Honestly, probably NVIDIA itself, since they contribute significantly to many open-source projects (MLIR), and also make their SoTA GEMM/Conv implementations open-source and available for study (Cutlass).
> AMD is attempting to vertically integrate next year with their upcoming Pollara 400G NIC, which supports Ultra Ethernet, hopefully making AMD competitive with Nvidia.
Infiniband is an industry standard. It is weird to see the industry invent yet another standard to do effectively the same thing just because Nvidia is using it. This “Nvidia does things this way so let’s do it differently” mentality is hurting AMD:
I am sure people can find more examples. Also, they seem to have realized their mistake in splitting their architecture into RDNA and CDNA, since they are introducing UDNA in the future to unify them like Nvidia does.You're painting this like AMD is off to play in their own sandbox when it's more like the entire industry is trying to develop an alternative to Infiniband.
Ultra Ethernet is a joint project between dozens of companies organized under the Linux Foundation.
https://www.phoronix.com/news/Ultra-Ethernet-Consortium
>> The Linux Foundation has established the Ultra Ethernet Consortium "UED" as an industry-wide effort founded by AMD, Arista, Broadcom, Cisco, Eviden, HPE, Intel, Meta, and Microsoft for designing a new Ethernet-based communication stack architecture for high performance networking.
You probably can't call it "industry standard" yet but the goal is obviously for it to become one.
I wrote:
> It is weird to see the industry invent yet another standard to do effectively the same thing just because Nvidia is using it.
This is a misstep for all involved, AMD included. Even if AMD is following everyone else by jumping off a bridge, AMD is still jumping too.
That MatMul performance is fairly shocking. To be that much below theoretical maximum on what should be a fairly low overhead operation.
I would at least hope that they know where the speed is going, but the issue of torch.matmul and F.Linear using different libraries with different performance suggests that they don't even know which code they are running, let alone where the slow bits in that code are.
Low overhead in what sense? matmul is kinda complicated and there are varying, complex state-of-the-art algorithms for it, no? And then if you know things about the matrices in advance you can start optimizing for that, which adds another layer of complexity.
There are, but everyone uses variations of the same O(n^3) algorithm taught in college introduction to linear algebra classes because it is numerically stable and can be made extremely fast through tweaks that give spatial locality and good cache characteristics. Meanwhile the asymptomatically faster algorithms have such large constants in their big O notation that they are not worth using. FFT based matrix multiplication, which is O((n^2)log(n)), also has numerical instability on top of running slower.
By overhead I'm talking about the things that have to be done supplementary to the algorithm.
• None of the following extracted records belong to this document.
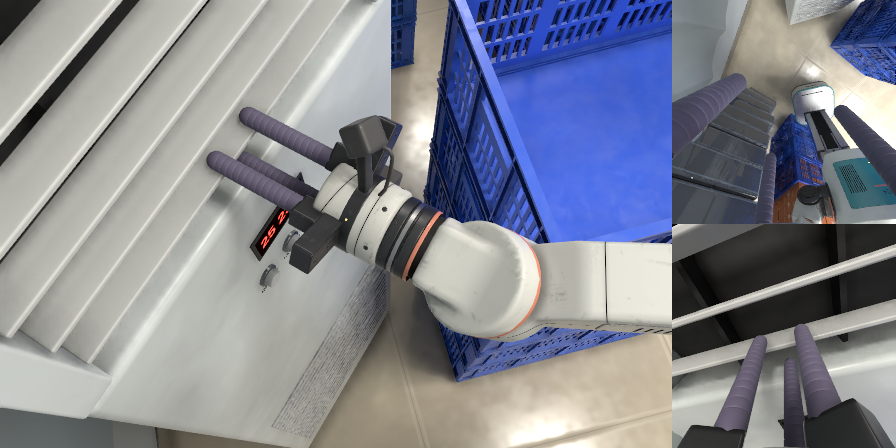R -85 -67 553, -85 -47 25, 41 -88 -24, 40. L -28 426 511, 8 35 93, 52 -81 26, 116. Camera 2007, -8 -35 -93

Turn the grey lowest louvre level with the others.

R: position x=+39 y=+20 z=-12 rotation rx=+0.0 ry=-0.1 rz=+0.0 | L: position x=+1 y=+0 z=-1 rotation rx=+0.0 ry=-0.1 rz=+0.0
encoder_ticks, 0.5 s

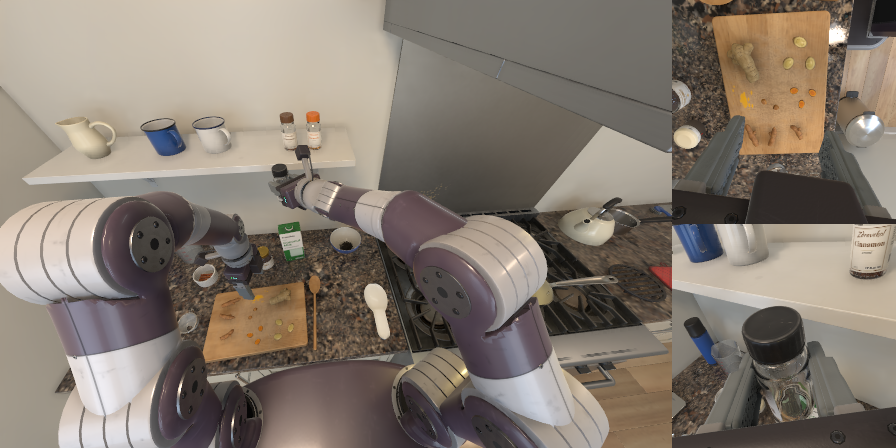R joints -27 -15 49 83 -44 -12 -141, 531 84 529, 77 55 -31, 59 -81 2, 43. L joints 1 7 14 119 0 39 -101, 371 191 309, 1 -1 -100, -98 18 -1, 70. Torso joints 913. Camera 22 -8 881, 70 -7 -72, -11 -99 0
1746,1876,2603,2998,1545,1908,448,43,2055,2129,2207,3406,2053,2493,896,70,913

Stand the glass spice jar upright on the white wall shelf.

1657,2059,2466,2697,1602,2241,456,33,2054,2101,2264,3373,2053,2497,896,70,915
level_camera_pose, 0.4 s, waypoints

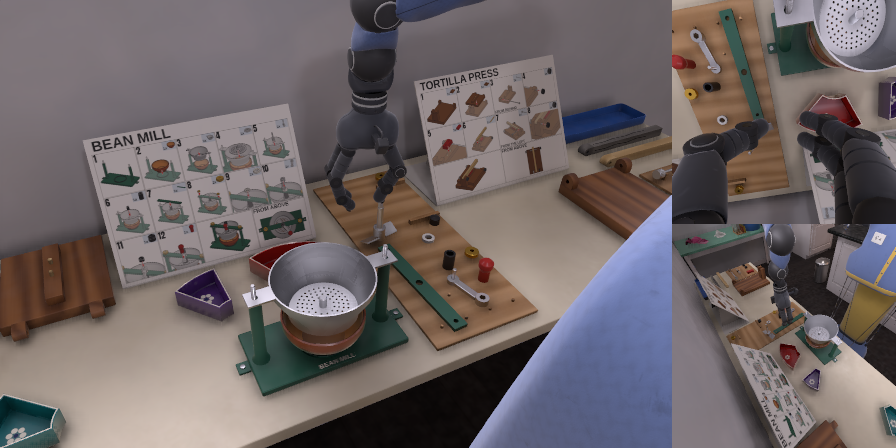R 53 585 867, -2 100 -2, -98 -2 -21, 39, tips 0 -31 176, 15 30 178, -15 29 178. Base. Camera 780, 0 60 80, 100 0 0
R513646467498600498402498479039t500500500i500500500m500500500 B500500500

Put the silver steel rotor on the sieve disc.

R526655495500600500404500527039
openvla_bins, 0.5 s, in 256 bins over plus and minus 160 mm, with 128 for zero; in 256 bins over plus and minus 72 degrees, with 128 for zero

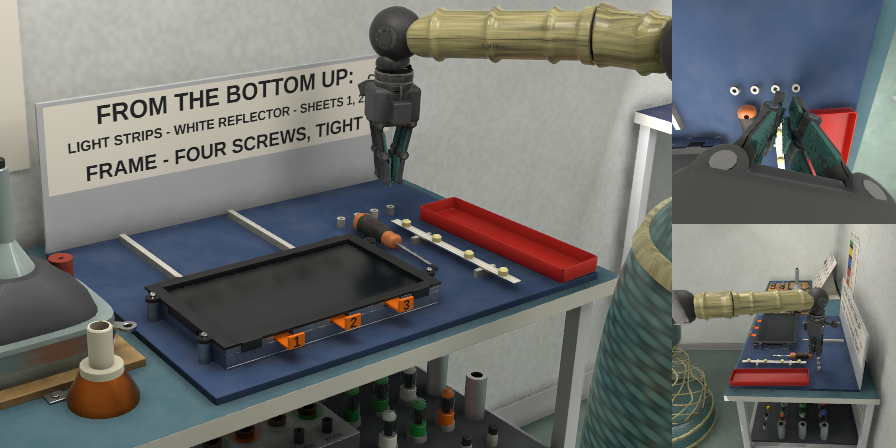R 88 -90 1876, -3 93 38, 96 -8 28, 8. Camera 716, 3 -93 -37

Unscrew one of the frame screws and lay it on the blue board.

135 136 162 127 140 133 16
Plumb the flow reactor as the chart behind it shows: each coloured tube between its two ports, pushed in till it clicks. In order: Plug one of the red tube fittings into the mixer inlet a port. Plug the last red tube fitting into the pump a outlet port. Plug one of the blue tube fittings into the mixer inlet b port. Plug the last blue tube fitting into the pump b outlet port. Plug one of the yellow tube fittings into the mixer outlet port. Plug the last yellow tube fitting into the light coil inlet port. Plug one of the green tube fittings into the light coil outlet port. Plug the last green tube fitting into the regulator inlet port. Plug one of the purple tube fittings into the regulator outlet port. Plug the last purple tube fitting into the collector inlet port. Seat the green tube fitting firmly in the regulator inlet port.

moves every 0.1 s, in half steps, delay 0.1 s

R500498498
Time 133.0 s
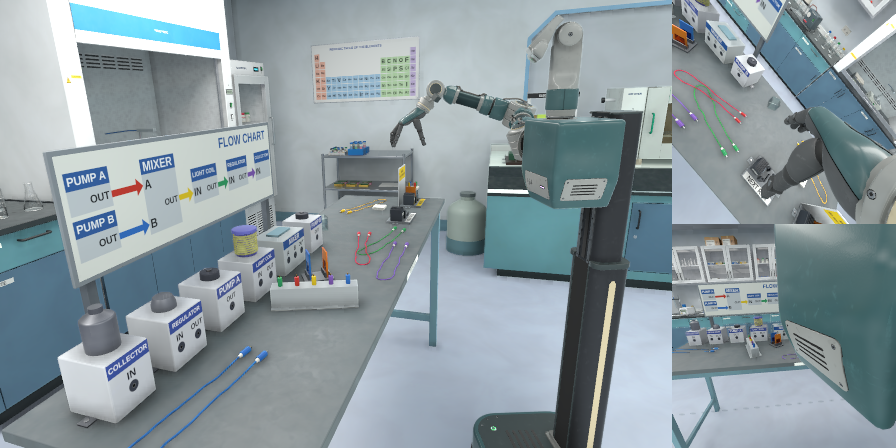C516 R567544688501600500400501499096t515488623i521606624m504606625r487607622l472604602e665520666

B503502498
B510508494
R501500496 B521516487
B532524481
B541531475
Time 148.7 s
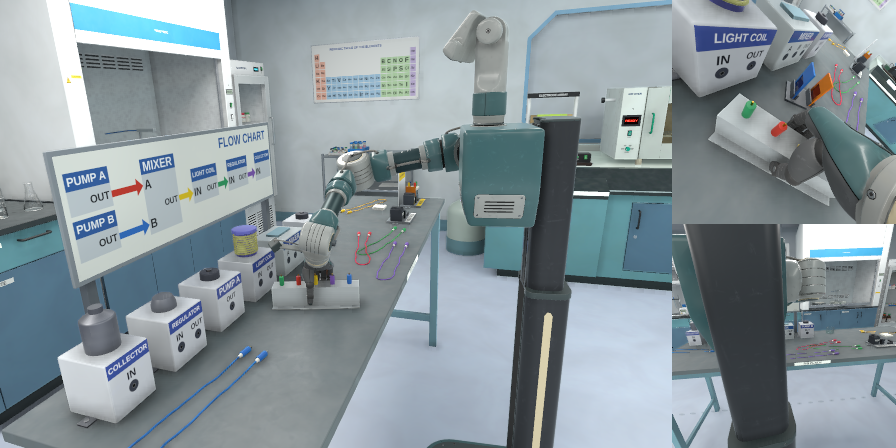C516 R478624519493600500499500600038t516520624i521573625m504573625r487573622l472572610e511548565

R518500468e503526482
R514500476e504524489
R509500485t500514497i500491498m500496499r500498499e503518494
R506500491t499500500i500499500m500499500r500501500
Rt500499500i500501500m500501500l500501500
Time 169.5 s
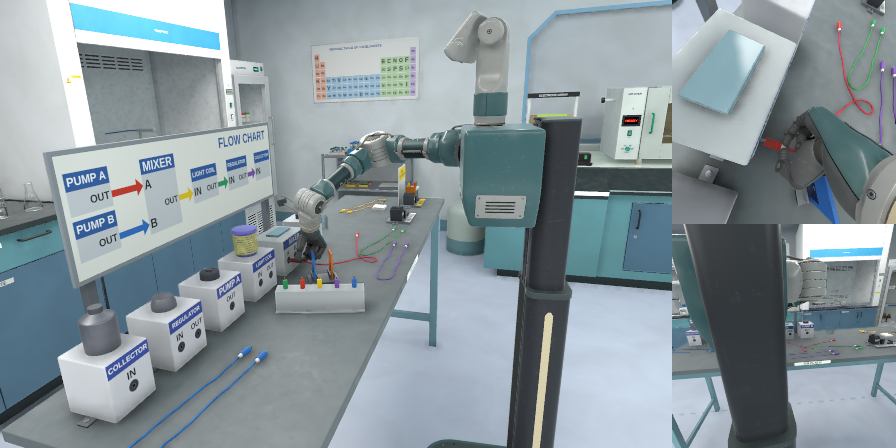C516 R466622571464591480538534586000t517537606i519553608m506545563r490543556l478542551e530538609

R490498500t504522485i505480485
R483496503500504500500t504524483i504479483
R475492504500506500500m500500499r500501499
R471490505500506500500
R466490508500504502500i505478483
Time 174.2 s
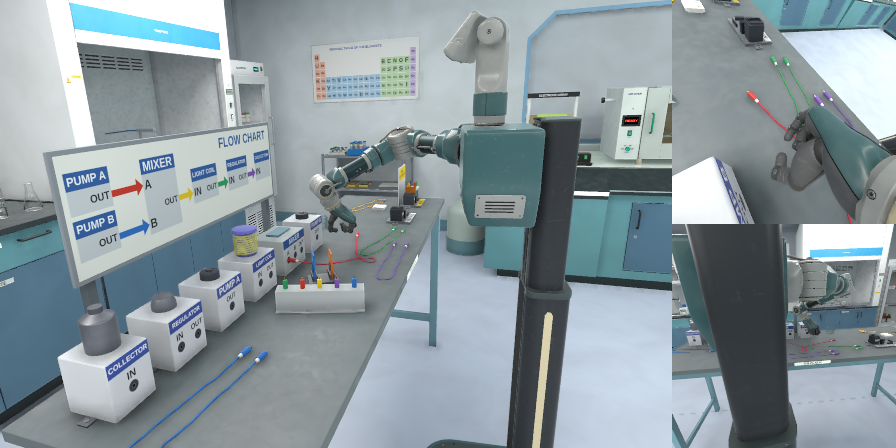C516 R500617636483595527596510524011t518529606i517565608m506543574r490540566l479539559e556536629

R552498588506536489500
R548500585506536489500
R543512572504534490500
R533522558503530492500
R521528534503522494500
While there are complex state-of-the-art algorithms, those algorithms exist for everyone. The overhead is the bit that had to be done to make the algorithm work.
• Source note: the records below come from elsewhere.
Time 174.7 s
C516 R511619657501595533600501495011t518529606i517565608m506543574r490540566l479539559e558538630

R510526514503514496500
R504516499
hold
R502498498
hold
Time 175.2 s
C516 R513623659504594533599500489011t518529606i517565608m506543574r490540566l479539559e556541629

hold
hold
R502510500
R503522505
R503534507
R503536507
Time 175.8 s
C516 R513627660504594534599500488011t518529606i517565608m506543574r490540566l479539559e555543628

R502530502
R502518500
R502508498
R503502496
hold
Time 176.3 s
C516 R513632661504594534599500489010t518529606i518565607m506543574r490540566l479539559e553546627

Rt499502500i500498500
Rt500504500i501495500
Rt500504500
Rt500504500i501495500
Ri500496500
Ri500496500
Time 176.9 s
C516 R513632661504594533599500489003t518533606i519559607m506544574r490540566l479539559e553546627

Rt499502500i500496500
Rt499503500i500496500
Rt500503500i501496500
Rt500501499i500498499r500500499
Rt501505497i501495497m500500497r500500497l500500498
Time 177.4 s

For instance for sorting a list of strings the algorithm might be quick sort. The overhead would be in the efficiency of your string compare.
For matmul I'm not sure what your overhead is beyond moving memory, multiplying, and adding. A platform touting a memory bandwidth and raw compute advantage should have that covered. Where is the performance being lost?
I guess the only real options are stalls, unnecessary copies, or unnecessary computations.
Which algorithm you pick for what shape of matrices is different and not straightforward to figure out. AMD currently wants you to “tune” ops and likely search for the right algorithm for your shapes while Nvidia has accurate heuristics for picking the right algorithm.
> For matmul I'm not sure what your overhead is beyond moving memory, multiplying, and adding. A platform touting a memory bandwidth and raw compute advantage should have that covered. Where is the performance being lost?
The use of the word 'algorithm' is incorrect.
Look... I do this sort of work for a living. There has been no useful significant change to matmul algorithms.
What has changed is the matmul process.
Modern perf optimization on GPUs has little to do with algorithms and everything to do with process optimization. This is akin to factory floor planning and such. You have to make sure the data is there when the processing units need it, and the data is coming in at the fastest rate possible, while keeping everything synchronized to avoid wrong results or deadlocks.
Really compute power has nothing to do with it. It's a waste of time to even consider it. We can compute matmuls much faster than you can naively bring memory to the processing units. Whoever solves that problem will become very rich.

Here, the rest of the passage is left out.